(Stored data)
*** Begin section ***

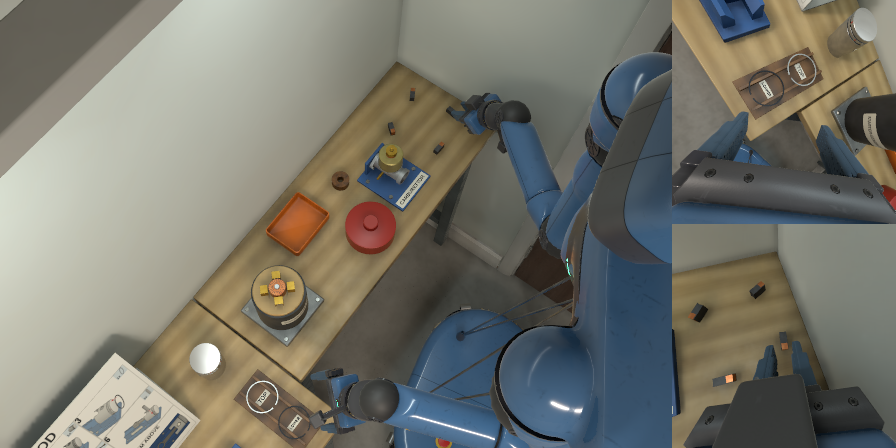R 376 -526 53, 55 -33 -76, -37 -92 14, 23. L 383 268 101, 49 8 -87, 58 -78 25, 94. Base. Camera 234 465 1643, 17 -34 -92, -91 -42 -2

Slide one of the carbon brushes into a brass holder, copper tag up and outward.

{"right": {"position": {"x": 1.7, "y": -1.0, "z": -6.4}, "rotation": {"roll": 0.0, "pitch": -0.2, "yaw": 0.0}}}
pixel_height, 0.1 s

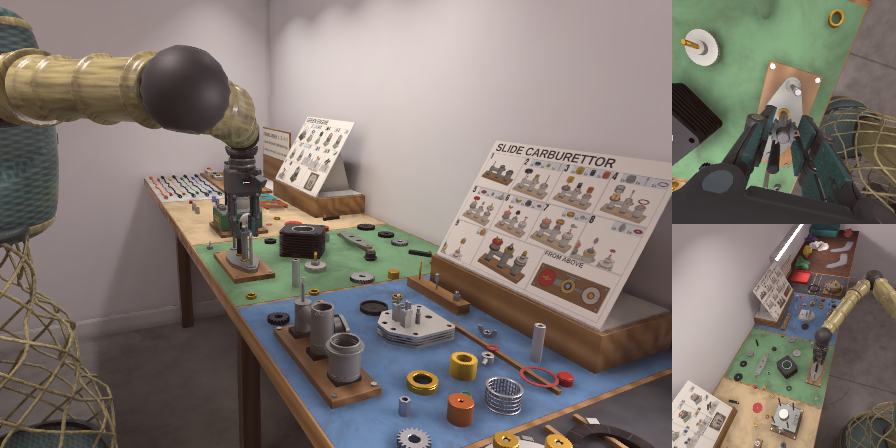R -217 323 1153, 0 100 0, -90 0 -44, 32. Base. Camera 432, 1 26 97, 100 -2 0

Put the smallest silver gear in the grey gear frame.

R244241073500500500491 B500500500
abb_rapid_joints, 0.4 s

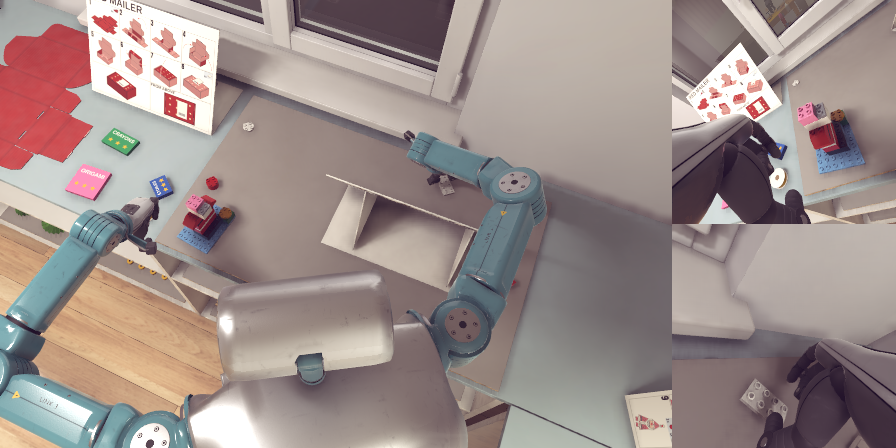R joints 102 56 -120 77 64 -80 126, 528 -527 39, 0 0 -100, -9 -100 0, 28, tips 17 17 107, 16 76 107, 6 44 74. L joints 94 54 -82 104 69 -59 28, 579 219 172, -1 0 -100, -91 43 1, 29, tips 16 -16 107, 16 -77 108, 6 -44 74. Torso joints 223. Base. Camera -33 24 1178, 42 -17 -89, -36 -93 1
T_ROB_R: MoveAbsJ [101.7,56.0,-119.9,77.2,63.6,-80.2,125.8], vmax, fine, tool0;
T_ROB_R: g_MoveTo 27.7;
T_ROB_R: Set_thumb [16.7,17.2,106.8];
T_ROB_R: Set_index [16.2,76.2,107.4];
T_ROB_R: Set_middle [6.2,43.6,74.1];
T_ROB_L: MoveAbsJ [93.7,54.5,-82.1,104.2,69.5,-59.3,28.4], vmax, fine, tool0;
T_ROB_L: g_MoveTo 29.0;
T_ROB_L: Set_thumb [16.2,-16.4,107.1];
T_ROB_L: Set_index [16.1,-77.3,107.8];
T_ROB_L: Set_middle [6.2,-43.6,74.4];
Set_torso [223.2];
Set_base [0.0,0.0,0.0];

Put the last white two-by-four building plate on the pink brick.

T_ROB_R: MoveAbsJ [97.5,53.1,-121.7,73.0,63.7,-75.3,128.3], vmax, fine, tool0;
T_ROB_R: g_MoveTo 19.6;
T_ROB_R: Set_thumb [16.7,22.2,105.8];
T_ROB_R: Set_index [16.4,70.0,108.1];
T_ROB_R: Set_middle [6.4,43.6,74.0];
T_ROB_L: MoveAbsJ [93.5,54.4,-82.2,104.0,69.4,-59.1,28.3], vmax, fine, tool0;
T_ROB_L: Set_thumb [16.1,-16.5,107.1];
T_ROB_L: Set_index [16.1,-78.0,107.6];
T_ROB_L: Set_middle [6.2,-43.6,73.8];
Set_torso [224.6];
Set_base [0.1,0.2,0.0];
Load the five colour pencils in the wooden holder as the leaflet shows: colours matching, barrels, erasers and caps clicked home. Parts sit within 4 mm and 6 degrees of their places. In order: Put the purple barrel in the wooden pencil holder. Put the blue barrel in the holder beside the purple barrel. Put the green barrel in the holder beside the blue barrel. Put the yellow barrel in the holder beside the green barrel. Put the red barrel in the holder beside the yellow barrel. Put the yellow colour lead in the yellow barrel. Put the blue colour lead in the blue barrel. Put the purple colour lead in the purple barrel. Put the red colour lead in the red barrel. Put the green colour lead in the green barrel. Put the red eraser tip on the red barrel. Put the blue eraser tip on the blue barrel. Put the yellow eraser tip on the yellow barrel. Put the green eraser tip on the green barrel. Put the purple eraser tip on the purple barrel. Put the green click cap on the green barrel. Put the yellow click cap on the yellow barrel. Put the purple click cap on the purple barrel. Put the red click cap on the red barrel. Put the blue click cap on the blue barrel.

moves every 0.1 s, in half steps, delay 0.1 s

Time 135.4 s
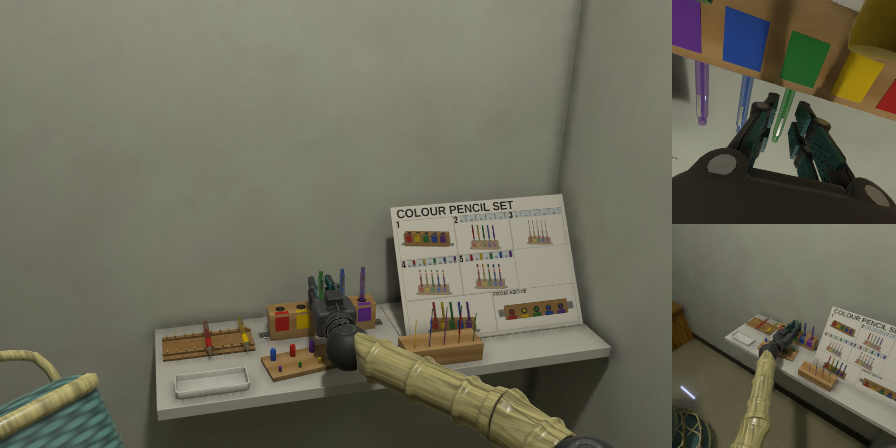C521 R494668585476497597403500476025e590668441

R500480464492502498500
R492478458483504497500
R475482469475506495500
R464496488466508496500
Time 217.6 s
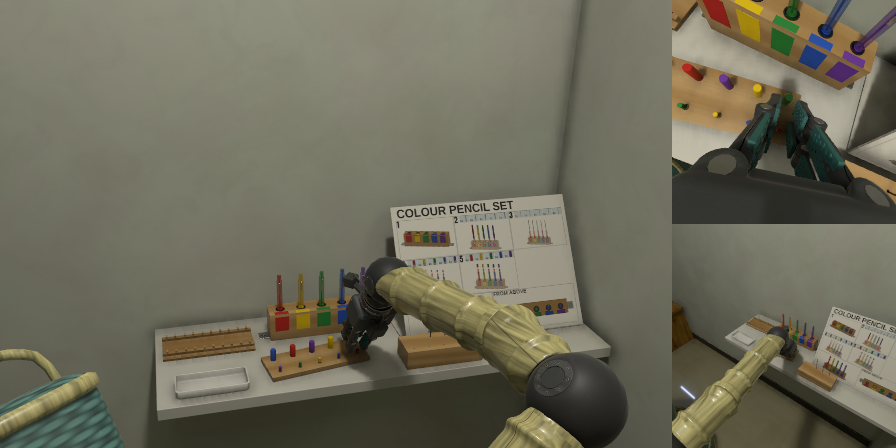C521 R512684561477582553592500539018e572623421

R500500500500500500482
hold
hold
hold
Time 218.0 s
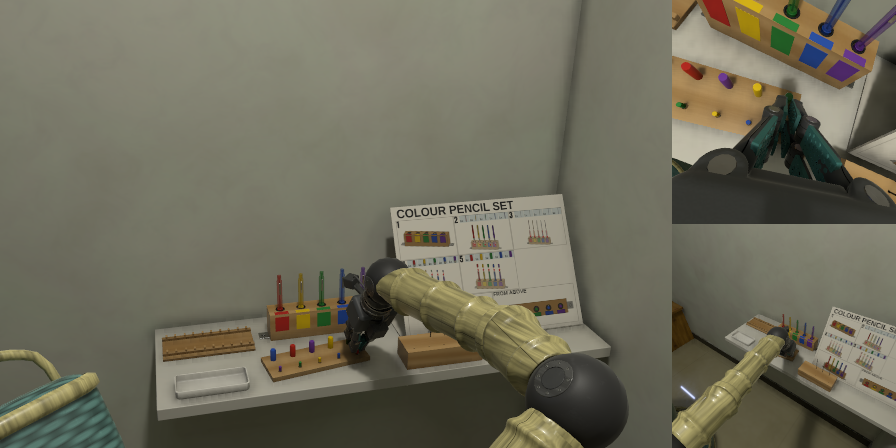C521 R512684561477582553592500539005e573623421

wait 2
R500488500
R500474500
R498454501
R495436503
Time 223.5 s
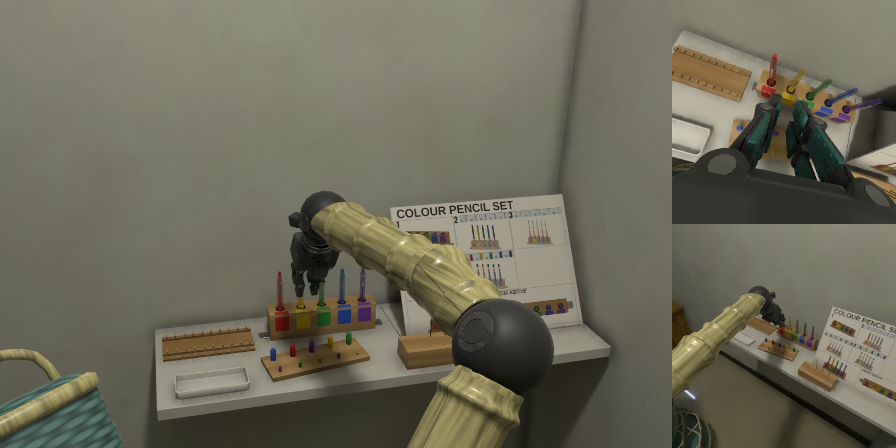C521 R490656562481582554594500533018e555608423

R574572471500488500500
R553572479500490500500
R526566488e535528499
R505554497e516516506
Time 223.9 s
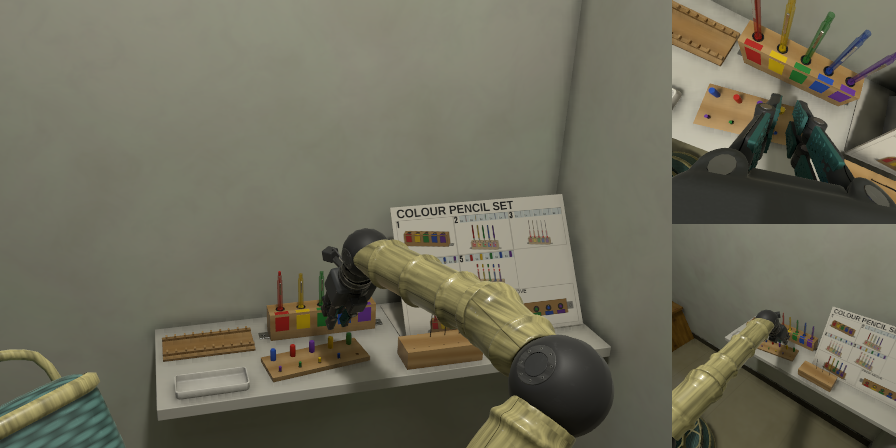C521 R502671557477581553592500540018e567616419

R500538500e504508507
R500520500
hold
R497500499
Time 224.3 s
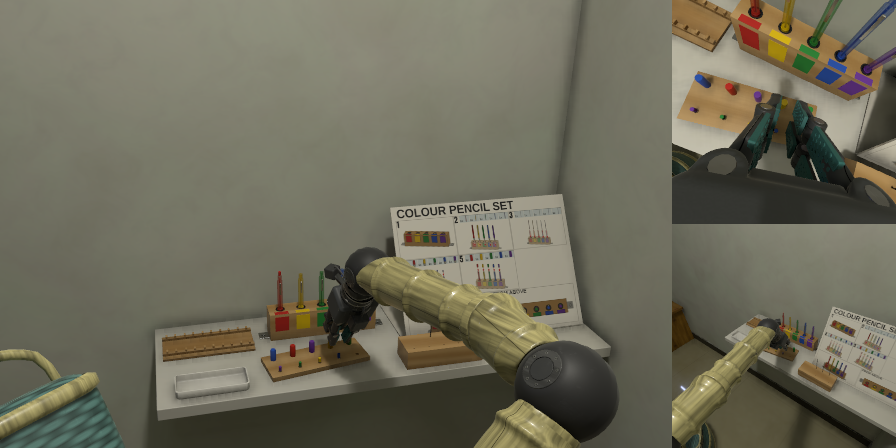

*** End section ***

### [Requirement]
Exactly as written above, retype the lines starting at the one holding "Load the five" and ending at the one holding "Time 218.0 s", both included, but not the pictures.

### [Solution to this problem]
Load the five colour pencils in the wooden holder as the leaflet shows: colours matching, barrels, erasers and caps clicked home. Parts sit within 4 mm and 6 degrees of their places. In order: Put the purple barrel in the wooden pencil holder. Put the blue barrel in the holder beside the purple barrel. Put the green barrel in the holder beside the blue barrel. Put the yellow barrel in the holder beside the green barrel. Put the red barrel in the holder beside the yellow barrel. Put the yellow colour lead in the yellow barrel. Put the blue colour lead in the blue barrel. Put the purple colour lead in the purple barrel. Put the red colour lead in the red barrel. Put the green colour lead in the green barrel. Put the red eraser tip on the red barrel. Put the blue eraser tip on the blue barrel. Put the yellow eraser tip on the yellow barrel. Put the green eraser tip on the green barrel. Put the purple eraser tip on the purple barrel. Put the green click cap on the green barrel. Put the yellow click cap on the yellow barrel. Put the purple click cap on the purple barrel. Put the red click cap on the red barrel. Put the blue click cap on the blue barrel.

moves every 0.1 s, in half steps, delay 0.1 s

Time 135.4 s
C521 R494668585476497597403500476025e590668441

R500480464492502498500
R492478458483504497500
R475482469475506495500
R464496488466508496500
Time 217.6 s
C521 R512684561477582553592500539018e572623421

R500500500500500500482
hold
hold
hold
Time 218.0 s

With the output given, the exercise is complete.